Et oui, même si de la tradition juive on a ce proverbe qui rend le silence éloquent, il y a bien des circonstances où le silence est silencieux et tend même à traduire un aveu de culpabilité. «La parole est d’argent, mais le silence est d’or», dit l’adage français. La sagesse invite ainsi à savoir se retenir de parler dans certaines circonstances et donc de garder silence. En effet, il peut arriver de courir plus de risque à se faire du tort à soi-même en parlant et plutôt moins en gardant silence.

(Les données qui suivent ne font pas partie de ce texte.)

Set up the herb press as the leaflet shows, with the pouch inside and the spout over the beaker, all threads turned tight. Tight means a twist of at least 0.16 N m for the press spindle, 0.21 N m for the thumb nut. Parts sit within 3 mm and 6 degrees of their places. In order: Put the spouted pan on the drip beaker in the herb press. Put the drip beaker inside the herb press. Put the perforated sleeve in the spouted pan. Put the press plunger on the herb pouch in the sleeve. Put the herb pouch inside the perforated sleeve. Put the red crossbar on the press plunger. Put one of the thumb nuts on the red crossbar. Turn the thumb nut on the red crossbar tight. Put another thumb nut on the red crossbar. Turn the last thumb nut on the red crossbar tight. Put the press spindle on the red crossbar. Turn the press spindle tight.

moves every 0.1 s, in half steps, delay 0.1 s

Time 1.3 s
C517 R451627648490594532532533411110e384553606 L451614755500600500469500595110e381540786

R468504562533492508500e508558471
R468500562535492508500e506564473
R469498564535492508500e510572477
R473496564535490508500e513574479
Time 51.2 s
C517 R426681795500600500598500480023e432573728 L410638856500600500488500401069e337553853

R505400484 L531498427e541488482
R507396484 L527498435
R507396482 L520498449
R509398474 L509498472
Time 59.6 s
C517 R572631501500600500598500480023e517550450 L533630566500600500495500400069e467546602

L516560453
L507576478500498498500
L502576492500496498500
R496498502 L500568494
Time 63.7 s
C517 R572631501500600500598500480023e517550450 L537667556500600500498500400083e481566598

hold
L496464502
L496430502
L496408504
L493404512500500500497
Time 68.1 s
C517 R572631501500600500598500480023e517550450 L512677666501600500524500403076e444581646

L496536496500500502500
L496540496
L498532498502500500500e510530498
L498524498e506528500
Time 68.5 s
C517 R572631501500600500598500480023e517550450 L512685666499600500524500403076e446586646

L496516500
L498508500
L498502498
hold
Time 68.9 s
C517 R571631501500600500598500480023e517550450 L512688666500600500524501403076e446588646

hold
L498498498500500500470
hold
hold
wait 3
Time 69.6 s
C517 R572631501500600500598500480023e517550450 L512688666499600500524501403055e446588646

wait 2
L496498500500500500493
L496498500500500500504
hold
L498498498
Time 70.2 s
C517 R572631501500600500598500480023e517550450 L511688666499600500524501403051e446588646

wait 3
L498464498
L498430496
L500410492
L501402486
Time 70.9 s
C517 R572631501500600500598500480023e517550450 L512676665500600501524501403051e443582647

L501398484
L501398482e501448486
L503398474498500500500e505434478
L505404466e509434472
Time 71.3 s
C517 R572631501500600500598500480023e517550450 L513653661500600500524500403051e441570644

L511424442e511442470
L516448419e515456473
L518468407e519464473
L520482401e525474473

Mais, à vouloir systématiser cette sagesse, on tombe dans l’autre envers qui renvoie à une mauvaise interprétation du dicton. Dans certaines circonstances, le silence n’est pas d’or. Car, il sert à dissimuler des sujets dont on ne veut pas parler, en raison des conséquences qu’ils peuvent susciter. Le silence devient ainsi un véritable manteau qui sert à couvrir des sujets dont on ne souhaite pas subir les conséquences, en les évoquant. Et donc, chaque silence a une signification ou en tout cas, on peut lui en donner. Un adage populaire dit aussi: «Qui ne dit mot consent».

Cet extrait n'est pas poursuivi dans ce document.